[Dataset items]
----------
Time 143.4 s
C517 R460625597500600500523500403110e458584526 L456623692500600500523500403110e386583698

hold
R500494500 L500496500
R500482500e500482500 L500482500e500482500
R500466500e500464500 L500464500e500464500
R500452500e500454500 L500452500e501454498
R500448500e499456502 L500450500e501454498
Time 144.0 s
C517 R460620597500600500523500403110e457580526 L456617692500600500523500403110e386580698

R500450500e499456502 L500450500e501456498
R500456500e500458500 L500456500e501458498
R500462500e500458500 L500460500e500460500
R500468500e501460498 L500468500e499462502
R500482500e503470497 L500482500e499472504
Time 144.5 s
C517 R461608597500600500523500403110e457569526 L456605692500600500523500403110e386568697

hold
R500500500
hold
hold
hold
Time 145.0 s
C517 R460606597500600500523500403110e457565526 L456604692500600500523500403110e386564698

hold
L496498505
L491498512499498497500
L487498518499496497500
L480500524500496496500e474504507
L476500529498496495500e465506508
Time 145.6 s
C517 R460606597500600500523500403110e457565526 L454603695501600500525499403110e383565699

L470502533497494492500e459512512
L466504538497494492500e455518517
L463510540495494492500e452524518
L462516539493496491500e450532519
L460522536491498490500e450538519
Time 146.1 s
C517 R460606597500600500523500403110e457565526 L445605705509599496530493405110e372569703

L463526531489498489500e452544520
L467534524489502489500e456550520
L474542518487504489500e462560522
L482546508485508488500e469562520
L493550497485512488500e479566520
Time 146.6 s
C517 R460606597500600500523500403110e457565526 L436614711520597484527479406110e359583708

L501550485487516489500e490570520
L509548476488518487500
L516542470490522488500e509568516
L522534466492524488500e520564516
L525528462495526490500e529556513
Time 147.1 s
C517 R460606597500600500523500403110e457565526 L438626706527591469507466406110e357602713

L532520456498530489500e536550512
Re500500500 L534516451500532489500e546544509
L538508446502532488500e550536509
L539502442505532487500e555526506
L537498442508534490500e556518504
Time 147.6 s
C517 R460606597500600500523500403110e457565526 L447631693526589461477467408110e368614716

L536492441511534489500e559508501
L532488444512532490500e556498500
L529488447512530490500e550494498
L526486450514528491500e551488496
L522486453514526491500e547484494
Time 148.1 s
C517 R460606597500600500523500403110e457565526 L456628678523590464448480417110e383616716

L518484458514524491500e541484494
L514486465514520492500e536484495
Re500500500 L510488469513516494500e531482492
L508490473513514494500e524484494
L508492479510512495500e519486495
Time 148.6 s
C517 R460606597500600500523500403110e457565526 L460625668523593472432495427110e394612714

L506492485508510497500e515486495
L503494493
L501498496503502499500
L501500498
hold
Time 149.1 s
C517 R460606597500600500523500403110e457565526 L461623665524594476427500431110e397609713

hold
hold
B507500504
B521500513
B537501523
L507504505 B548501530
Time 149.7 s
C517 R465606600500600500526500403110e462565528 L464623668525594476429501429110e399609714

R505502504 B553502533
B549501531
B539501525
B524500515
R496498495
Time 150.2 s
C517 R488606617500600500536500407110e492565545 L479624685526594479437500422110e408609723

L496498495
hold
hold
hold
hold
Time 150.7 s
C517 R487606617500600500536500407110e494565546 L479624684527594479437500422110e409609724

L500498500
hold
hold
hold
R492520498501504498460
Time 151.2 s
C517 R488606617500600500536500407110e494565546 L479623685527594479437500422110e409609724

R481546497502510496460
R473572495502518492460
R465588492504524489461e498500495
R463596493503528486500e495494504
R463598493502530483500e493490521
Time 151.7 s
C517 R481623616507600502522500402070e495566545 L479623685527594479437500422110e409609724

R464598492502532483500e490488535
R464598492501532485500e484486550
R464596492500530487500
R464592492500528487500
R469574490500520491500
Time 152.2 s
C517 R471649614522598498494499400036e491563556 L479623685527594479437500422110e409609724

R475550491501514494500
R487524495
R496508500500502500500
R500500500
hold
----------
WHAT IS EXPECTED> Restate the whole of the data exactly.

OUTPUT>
Time 143.4 s
C517 R460625597500600500523500403110e458584526 L456623692500600500523500403110e386583698

hold
R500494500 L500496500
R500482500e500482500 L500482500e500482500
R500466500e500464500 L500464500e500464500
R500452500e500454500 L500452500e501454498
R500448500e499456502 L500450500e501454498
Time 144.0 s
C517 R460620597500600500523500403110e457580526 L456617692500600500523500403110e386580698

R500450500e499456502 L500450500e501456498
R500456500e500458500 L500456500e501458498
R500462500e500458500 L500460500e500460500
R500468500e501460498 L500468500e499462502
R500482500e503470497 L500482500e499472504
Time 144.5 s
C517 R461608597500600500523500403110e457569526 L456605692500600500523500403110e386568697

hold
R500500500
hold
hold
hold
Time 145.0 s
C517 R460606597500600500523500403110e457565526 L456604692500600500523500403110e386564698

hold
L496498505
L491498512499498497500
L487498518499496497500
L480500524500496496500e474504507
L476500529498496495500e465506508
Time 145.6 s
C517 R460606597500600500523500403110e457565526 L454603695501600500525499403110e383565699

L470502533497494492500e459512512
L466504538497494492500e455518517
L463510540495494492500e452524518
L462516539493496491500e450532519
L460522536491498490500e450538519
Time 146.1 s
C517 R460606597500600500523500403110e457565526 L445605705509599496530493405110e372569703

L463526531489498489500e452544520
L467534524489502489500e456550520
L474542518487504489500e462560522
L482546508485508488500e469562520
L493550497485512488500e479566520
Time 146.6 s
C517 R460606597500600500523500403110e457565526 L436614711520597484527479406110e359583708

L501550485487516489500e490570520
L509548476488518487500
L516542470490522488500e509568516
L522534466492524488500e520564516
L525528462495526490500e529556513
Time 147.1 s
C517 R460606597500600500523500403110e457565526 L438626706527591469507466406110e357602713

L532520456498530489500e536550512
Re500500500 L534516451500532489500e546544509
L538508446502532488500e550536509
L539502442505532487500e555526506
L537498442508534490500e556518504
Time 147.6 s
C517 R460606597500600500523500403110e457565526 L447631693526589461477467408110e368614716

L536492441511534489500e559508501
L532488444512532490500e556498500
L529488447512530490500e550494498
L526486450514528491500e551488496
L522486453514526491500e547484494
Time 148.1 s
C517 R460606597500600500523500403110e457565526 L456628678523590464448480417110e383616716

L518484458514524491500e541484494
L514486465514520492500e536484495
Re500500500 L510488469513516494500e531482492
L508490473513514494500e524484494
L508492479510512495500e519486495
Time 148.6 s
C517 R460606597500600500523500403110e457565526 L460625668523593472432495427110e394612714

L506492485508510497500e515486495
L503494493
L501498496503502499500
L501500498
hold
Time 149.1 s
C517 R460606597500600500523500403110e457565526 L461623665524594476427500431110e397609713

hold
hold
B507500504
B521500513
B537501523
L507504505 B548501530
Time 149.7 s
C517 R465606600500600500526500403110e462565528 L464623668525594476429501429110e399609714

R505502504 B553502533
B549501531
B539501525
B524500515
R496498495
Time 150.2 s
C517 R488606617500600500536500407110e492565545 L479624685526594479437500422110e408609723

L496498495
hold
hold
hold
hold
Time 150.7 s
C517 R487606617500600500536500407110e494565546 L479624684527594479437500422110e409609724

L500498500
hold
hold
hold
R492520498501504498460
Time 151.2 s
C517 R488606617500600500536500407110e494565546 L479623685527594479437500422110e409609724

R481546497502510496460
R473572495502518492460
R465588492504524489461e498500495
R463596493503528486500e495494504
R463598493502530483500e493490521
Time 151.7 s
C517 R481623616507600502522500402070e495566545 L479623685527594479437500422110e409609724

R464598492502532483500e490488535
R464598492501532485500e484486550
R464596492500530487500
R464592492500528487500
R469574490500520491500
Time 152.2 s
C517 R471649614522598498494499400036e491563556 L479623685527594479437500422110e409609724

R475550491501514494500
R487524495
R496508500500502500500
R500500500
hold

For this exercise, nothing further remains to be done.